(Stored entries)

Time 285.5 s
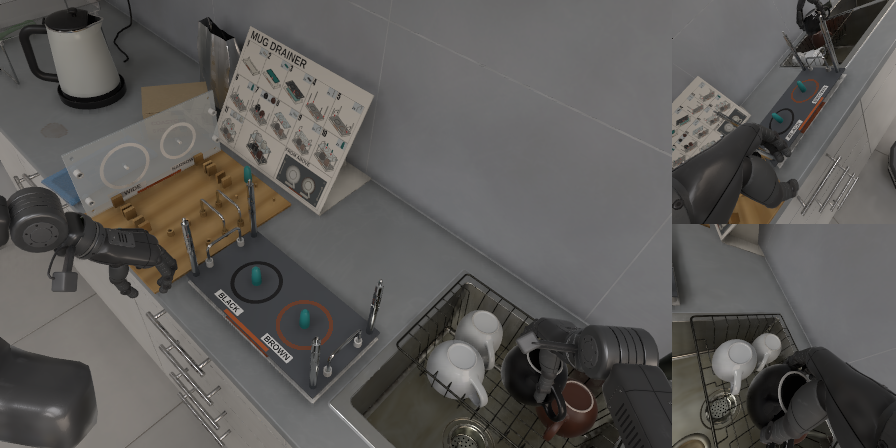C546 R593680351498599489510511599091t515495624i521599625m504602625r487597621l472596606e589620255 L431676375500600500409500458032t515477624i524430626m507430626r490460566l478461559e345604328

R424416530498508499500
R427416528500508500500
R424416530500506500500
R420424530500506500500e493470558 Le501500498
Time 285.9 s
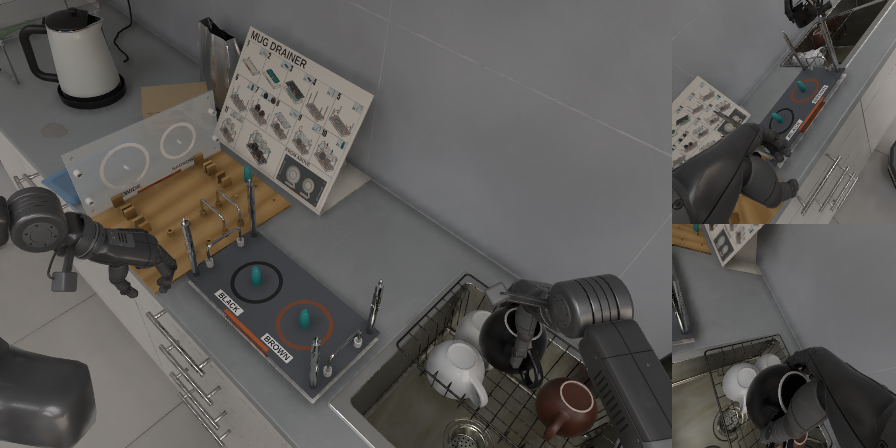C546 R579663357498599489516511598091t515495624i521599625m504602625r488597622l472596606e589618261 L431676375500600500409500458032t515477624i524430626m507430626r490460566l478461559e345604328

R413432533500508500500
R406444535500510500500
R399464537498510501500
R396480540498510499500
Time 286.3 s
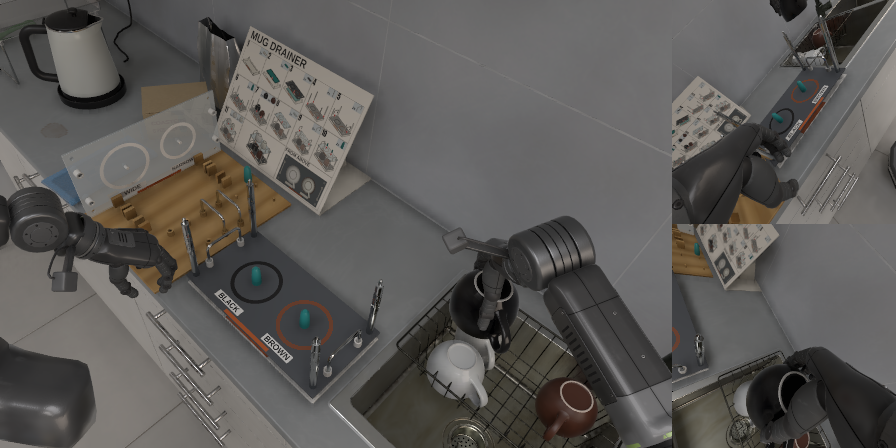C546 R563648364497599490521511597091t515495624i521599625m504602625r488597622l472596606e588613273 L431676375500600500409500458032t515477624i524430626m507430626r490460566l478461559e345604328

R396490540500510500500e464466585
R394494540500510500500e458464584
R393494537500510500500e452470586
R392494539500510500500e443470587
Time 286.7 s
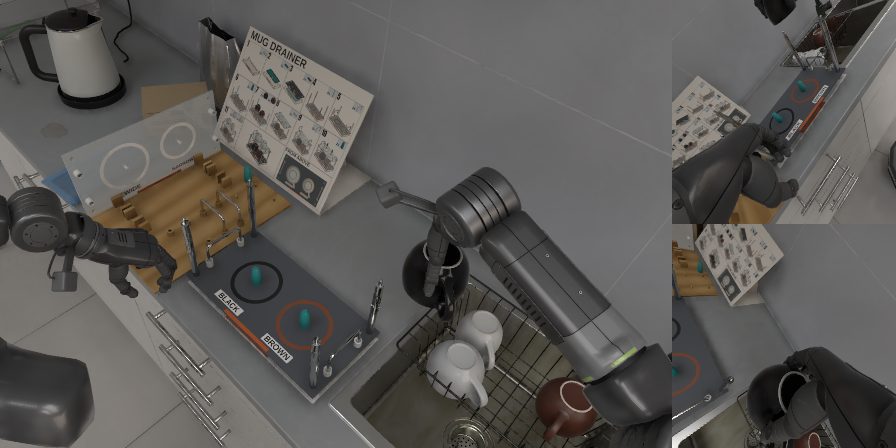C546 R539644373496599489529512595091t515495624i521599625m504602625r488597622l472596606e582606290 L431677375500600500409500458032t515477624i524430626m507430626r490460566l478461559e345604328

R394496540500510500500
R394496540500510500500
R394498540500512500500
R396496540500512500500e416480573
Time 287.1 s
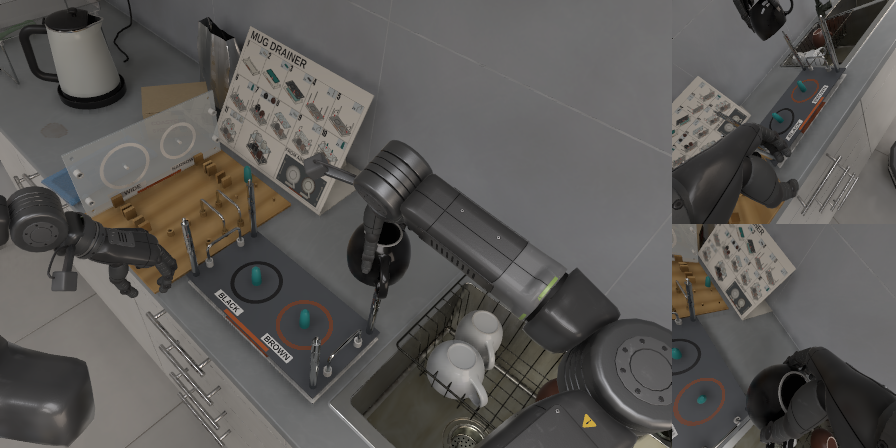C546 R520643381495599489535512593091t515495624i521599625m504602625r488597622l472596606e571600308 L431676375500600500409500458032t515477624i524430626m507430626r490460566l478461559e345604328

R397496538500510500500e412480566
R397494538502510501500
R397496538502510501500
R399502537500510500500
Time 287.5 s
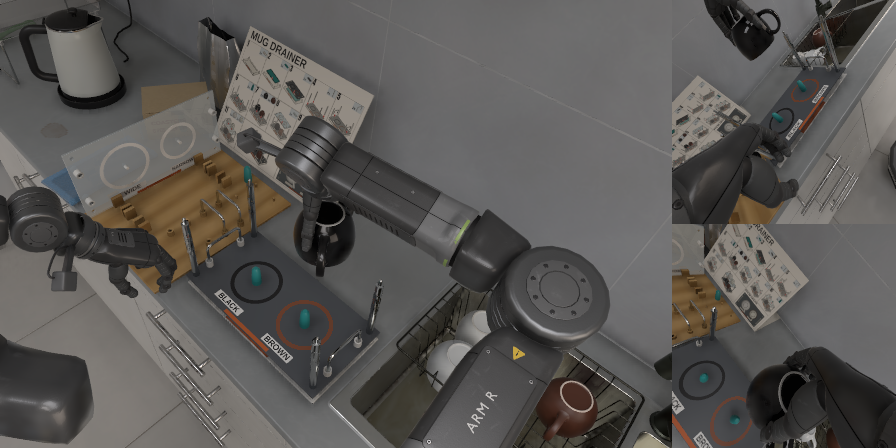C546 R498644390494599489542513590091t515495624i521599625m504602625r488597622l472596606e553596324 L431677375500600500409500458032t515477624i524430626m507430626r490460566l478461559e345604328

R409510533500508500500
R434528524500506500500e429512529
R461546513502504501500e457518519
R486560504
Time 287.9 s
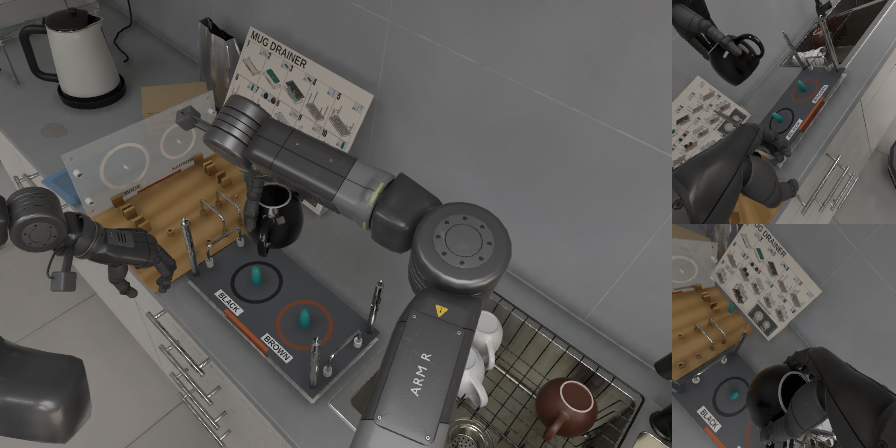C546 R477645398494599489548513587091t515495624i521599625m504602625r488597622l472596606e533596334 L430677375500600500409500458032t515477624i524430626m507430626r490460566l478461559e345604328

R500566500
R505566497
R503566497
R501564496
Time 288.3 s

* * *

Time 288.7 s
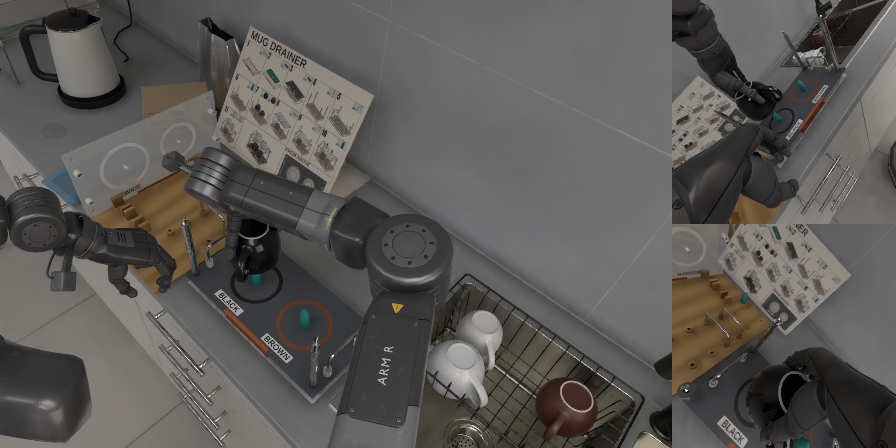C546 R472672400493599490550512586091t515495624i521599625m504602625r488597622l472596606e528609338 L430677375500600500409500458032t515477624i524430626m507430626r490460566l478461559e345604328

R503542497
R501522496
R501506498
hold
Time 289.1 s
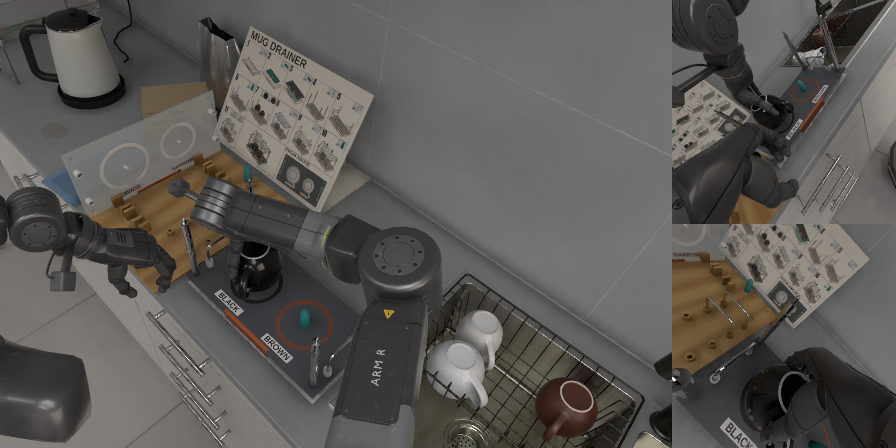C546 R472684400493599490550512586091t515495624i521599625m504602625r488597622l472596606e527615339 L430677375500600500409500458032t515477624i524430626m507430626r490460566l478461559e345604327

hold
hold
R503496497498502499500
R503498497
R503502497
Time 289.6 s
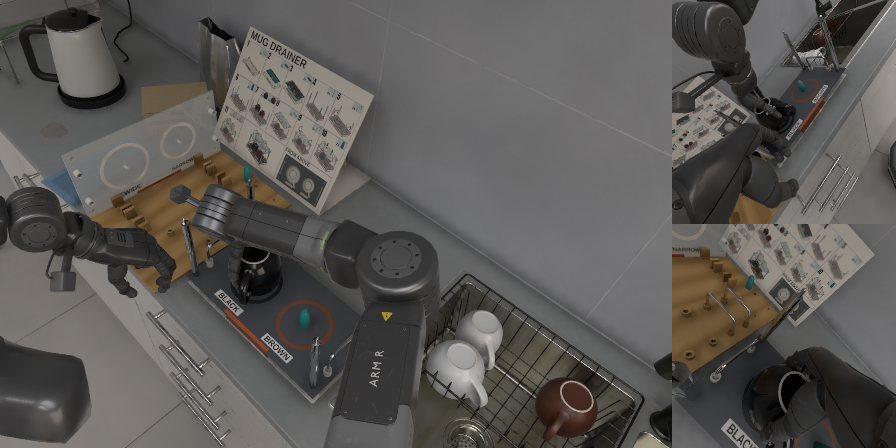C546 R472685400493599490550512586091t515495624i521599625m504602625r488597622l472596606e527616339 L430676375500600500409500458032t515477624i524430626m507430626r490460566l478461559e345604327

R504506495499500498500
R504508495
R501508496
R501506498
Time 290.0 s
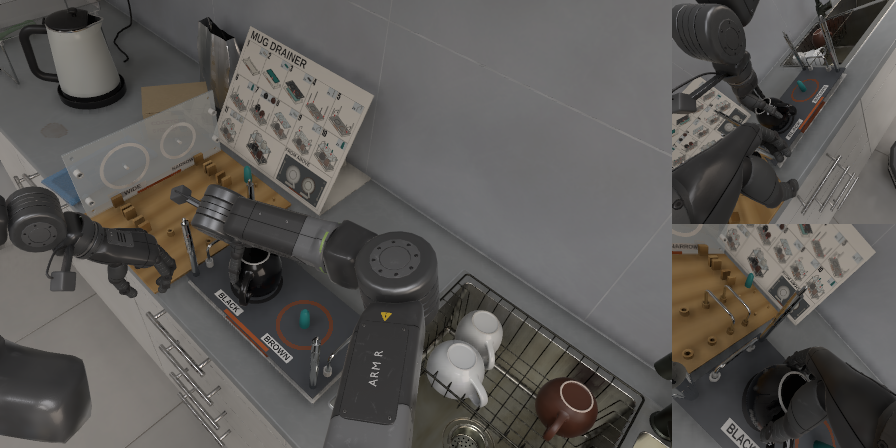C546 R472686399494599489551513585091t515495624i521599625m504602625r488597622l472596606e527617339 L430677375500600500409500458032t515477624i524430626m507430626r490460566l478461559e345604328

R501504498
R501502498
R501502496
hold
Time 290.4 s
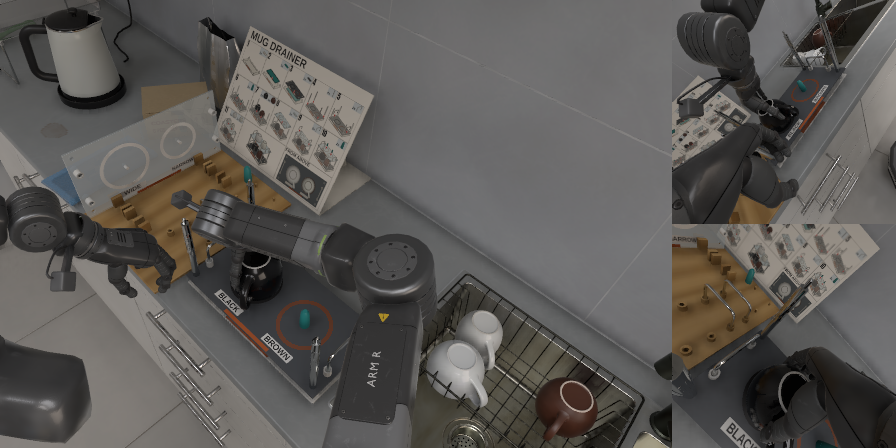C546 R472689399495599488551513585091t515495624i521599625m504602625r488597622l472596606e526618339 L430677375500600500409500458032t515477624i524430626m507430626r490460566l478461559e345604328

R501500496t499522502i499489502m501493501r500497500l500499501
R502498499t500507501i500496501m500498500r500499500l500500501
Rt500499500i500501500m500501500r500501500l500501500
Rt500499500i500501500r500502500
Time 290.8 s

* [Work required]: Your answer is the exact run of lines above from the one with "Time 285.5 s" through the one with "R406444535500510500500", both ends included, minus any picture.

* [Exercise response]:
Time 285.5 s
C546 R593680351498599489510511599091t515495624i521599625m504602625r487597621l472596606e589620255 L431676375500600500409500458032t515477624i524430626m507430626r490460566l478461559e345604328

R424416530498508499500
R427416528500508500500
R424416530500506500500
R420424530500506500500e493470558 Le501500498
Time 285.9 s
C546 R579663357498599489516511598091t515495624i521599625m504602625r488597622l472596606e589618261 L431676375500600500409500458032t515477624i524430626m507430626r490460566l478461559e345604328

R413432533500508500500
R406444535500510500500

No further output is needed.